Hi Matthieu,

I had the same concern and approached the problem somewhat differently than you by waiting until there is data ready to read before calling jobacct_gather_g_getinfo(), see:
https://github.com/SchedMD/slurm/commit/4c0eea7b8c20ccb1cacad51838a1ea8257cc637d

I was hoping to avoid making this change to SLURM version 2.3, but if you have also seen the problem then perhaps either your patch or mine should be made to v2.3. I need to look at your patch more closely, but it seems a better approach than my patch.

Moe

Quoting Matthieu Hautreux <matthieu.hautr...@gmail.com>:

Don,

having encountered the same exact problem... and applying this patch,
it does not work as expected.

Indeed, there is an other layer of lock in
jobacct_common-{setinfo,getinfo} that triggers the same exact
deadlock.

I think that the reason you did not see the problem is because of the
size of your jobs. The reason of the deadlock is the use of both
jobacct_gather_g_setinfo and jobacct_gather_g_getinfo over a pipe in
both slurmd and slurmstepd in their communications. As long as the
simultaneous usage of both in each of the daemon does not appear, you
do not have the problem.  jobacct_gather_g_getinfo over a pipe in
slurmd is mostly use to collect statistics from the slurmstepds (like
when enforcing memory limits). jobacct_gather_g_setinfo over a pipe in
slurmd is used in stepd_completion when slurmd receive a completion
message from an other node of a same job and push the accounting data
to the related local slurmstepd for aggregation. This does not occur
with small jobs.

I think that it is harmfull to use both setinfo and getinfo other a
pipe when communicating between slurmd and slurmstepd. I modified the
code to ensure that slurmd only do getinfo calls and slurmstepd only
do setinfo calls. I have installed a patched version of slurm that
does not reproduce the problem for now. You will find it enclosed. It
does not require to use the patch removing the locks.

Note that before applying this patch on a node, it must be drained.
Indeed, as the communication protocol is modified to avoid the
deadlock, both slumrd and slurmstepd must be aware of the
modification. Hot swap of the rpms could result in a old slurmstepd
trying to reply to a new slurmd in the older way thus resulting in a
failure in job termination.

Moe, Danny, what is your view concerning that deadlock scenario ? Do
you think that this patch is sufficient ?

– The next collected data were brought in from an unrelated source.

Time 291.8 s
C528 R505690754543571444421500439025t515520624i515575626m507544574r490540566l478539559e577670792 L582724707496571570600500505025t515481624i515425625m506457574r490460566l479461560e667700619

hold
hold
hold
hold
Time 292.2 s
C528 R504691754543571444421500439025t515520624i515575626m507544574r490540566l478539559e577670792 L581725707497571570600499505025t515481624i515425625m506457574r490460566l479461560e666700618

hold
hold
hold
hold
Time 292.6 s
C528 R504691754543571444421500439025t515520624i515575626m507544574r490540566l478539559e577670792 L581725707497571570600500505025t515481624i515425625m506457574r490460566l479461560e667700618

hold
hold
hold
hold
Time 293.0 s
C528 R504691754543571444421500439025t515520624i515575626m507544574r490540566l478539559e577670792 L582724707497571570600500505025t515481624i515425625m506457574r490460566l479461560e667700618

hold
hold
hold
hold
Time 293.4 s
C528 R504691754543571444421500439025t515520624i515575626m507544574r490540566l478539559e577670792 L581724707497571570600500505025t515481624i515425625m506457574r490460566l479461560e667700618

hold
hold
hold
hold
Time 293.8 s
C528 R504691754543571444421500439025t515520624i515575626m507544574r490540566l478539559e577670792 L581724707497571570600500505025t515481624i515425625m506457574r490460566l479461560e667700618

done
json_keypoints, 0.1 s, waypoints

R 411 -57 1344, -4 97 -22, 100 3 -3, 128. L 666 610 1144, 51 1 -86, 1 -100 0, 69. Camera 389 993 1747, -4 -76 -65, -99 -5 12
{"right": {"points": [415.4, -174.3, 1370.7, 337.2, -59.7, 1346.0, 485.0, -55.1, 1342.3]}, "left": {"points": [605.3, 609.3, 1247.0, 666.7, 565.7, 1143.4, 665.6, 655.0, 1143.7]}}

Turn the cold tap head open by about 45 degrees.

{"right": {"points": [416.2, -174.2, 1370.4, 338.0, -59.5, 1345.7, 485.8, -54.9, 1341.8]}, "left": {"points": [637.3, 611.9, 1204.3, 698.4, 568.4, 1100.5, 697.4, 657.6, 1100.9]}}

Thanks in advance for your feedback

Regards,
Matthieu



2011/12/16  <don.alb...@bull.com>:
I tried to reproduce the deadlock described in the previous message on my
local system by increasing the frequency that the REQUEST_PING was issued
and the frequency of calls to the job accounting routines.   I did this by
setting "SlurmdTimeout=5" to increase the rate of PINGs to every 2-3
seconds,  and also setting "--acctg-freq=1" in the job submissions (see
script below) to increase attempts to get job accounting statistics.   I
also added a couple of "info" displays where the PING and STEP_COMPLETE
requests were processed so I could see them in the log file without turning
on all the detailed traces.

I then ran this script:

#!/bin/bash
count=0
until [ $count = 10000 ]
do
   srun --acctg-freq=1 -N4 -n4 sleep 8 &
   srun --acctg-freq=1 -N4 -n4 sleep 7 &
   sleep 5
   count=`expr $count + 1`
done

I had to play around with the sleep times a bit, because if I submitted jobs
too quickly,  I would not get the PING requests to the node because it was
*too* busy.  But with the above script,  I could get the PING to occur
fairly close to the step complete requests.  For example:

[2011-12-16T11:46:44] launch task 22945.0 request from
605.100@141.112.17.124 (port 37606)
[2011-12-16T11:46:44] launch task 22944.0 request from
605.100@141.112.17.124 (port 37094)
[2011-12-16T11:46:46] Ping request received
[2011-12-16T11:46:46] Step complete request received
[2011-12-16T11:46:46] Step complete request received
[2011-12-16T11:46:46] Step complete request received
[2011-12-16T11:46:47] Step complete request received
[2011-12-16T11:46:47] Step complete request received
[2011-12-16T11:46:47] Step complete request received
[2011-12-16T11:46:47] [22943.0] done with job
[2011-12-16T11:46:47] [22942.0] done with job

I ran more 10000 iterations of jobs and never encountered the deadlock.
This is possibly because I only have a four node cluster to try it on, so
the probability of hitting the deadlock is low.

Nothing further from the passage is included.